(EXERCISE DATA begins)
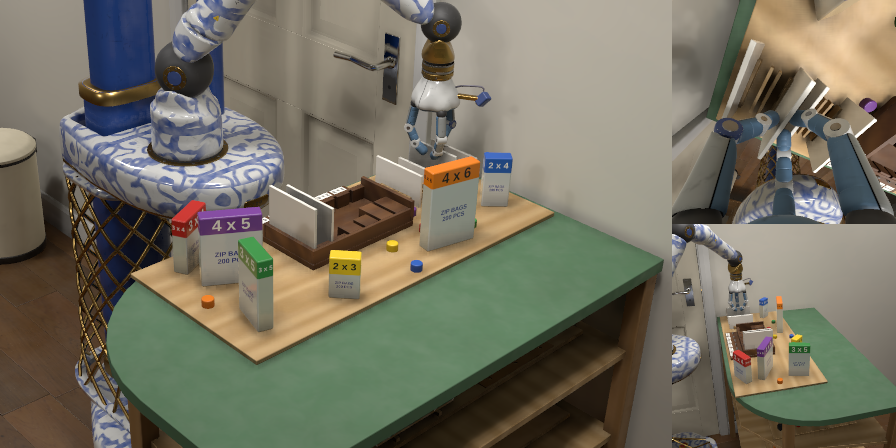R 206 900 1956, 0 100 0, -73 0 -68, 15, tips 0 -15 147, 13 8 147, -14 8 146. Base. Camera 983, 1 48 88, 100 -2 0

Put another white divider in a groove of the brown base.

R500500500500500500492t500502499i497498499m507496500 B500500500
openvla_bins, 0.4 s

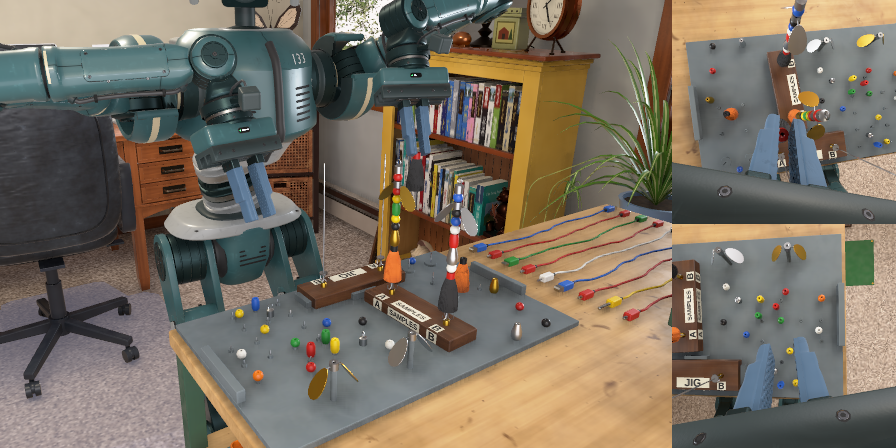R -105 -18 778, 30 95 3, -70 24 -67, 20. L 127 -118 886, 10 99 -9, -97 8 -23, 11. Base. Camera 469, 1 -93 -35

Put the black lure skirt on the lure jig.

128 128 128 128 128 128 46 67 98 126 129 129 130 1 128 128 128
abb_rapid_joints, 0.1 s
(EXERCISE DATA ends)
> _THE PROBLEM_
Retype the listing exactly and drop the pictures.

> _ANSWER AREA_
R 206 900 1956, 0 100 0, -73 0 -68, 15, tips 0 -15 147, 13 8 147, -14 8 146. Base. Camera 983, 1 48 88, 100 -2 0

Put another white divider in a groove of the brown base.

R500500500500500500492t500502499i497498499m507496500 B500500500
openvla_bins, 0.4 s

R -105 -18 778, 30 95 3, -70 24 -67, 20. L 127 -118 886, 10 99 -9, -97 8 -23, 11. Base. Camera 469, 1 -93 -35

Put the black lure skirt on the lure jig.

128 128 128 128 128 128 46 67 98 126 129 129 130 1 128 128 128
abb_rapid_joints, 0.1 s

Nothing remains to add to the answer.